Closed kazuki-can closed 3 years ago

kazuki-can commented 3 years ago

Hello again. Thanks for the past a lot. Now, I want to know the ratio of how much mask includes in bbox. I think I can calculate it for here below. `masks_semantic = mask_p * (ids_p[:, None, None] + 1) # expand ids_p' shape for broadcasting

The color of the overlap area is different because of the '%' operation.

    masks_semantic = masks_semantic.astype('int').sum(axis=0) % (cfg.num_classes - 1)
    color_masks = COLORS[masks_semantic].astype('uint8')
    img_fused = cv2.addWeighted(color_masks, 0.2, img_origin, 0.8, gamma=0)`

Thank you.

feiyuhuahuo commented 3 years ago

Do you mean the pixel number ratio of each mask in a bbox?
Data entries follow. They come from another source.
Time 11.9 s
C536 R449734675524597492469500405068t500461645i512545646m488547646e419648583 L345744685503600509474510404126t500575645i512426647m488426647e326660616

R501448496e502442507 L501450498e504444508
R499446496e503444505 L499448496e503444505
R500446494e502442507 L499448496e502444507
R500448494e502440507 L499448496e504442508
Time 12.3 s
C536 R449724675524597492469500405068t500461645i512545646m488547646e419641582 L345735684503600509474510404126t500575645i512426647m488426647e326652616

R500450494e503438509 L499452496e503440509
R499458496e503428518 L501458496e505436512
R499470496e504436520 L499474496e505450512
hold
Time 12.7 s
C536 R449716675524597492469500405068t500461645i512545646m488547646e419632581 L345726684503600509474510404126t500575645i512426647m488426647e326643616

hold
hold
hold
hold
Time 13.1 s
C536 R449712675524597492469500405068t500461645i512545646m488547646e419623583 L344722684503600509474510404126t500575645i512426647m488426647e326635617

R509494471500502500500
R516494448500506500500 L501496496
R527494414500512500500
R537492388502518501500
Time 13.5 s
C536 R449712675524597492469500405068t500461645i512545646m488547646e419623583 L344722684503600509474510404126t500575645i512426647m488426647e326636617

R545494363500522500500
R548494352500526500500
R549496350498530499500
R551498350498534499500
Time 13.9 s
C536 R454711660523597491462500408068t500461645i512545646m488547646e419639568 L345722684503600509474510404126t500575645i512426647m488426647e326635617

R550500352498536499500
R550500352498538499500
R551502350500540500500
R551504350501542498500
kazuki-can commented 3 years ago

Yes, I want to know it. If some things are detected, I would like to see the ratio of each one. Thank you.

feiyuhuahuo commented 3 years ago

Modify the code like this.

    img_fused = img_origin
    if not cfg.hide_mask:
        masks_semantic = mask_p * (ids_p[:, None, None] + 1)  # expand ids_p' shape for broadcasting

        for one_b in box_p:
            x1, y1, x2, y2 = one_b
            masks_in_box = masks_semantic[y1:y2, x1:x2, :]
            masks_in_box = (masks_in_box != 0).sum((1, 2))
            ratios = masks_in_box / ((x2 - x1) * (y2 - y1))
kazuki-can commented 3 years ago

Thank you for your work. And sorry for replying late.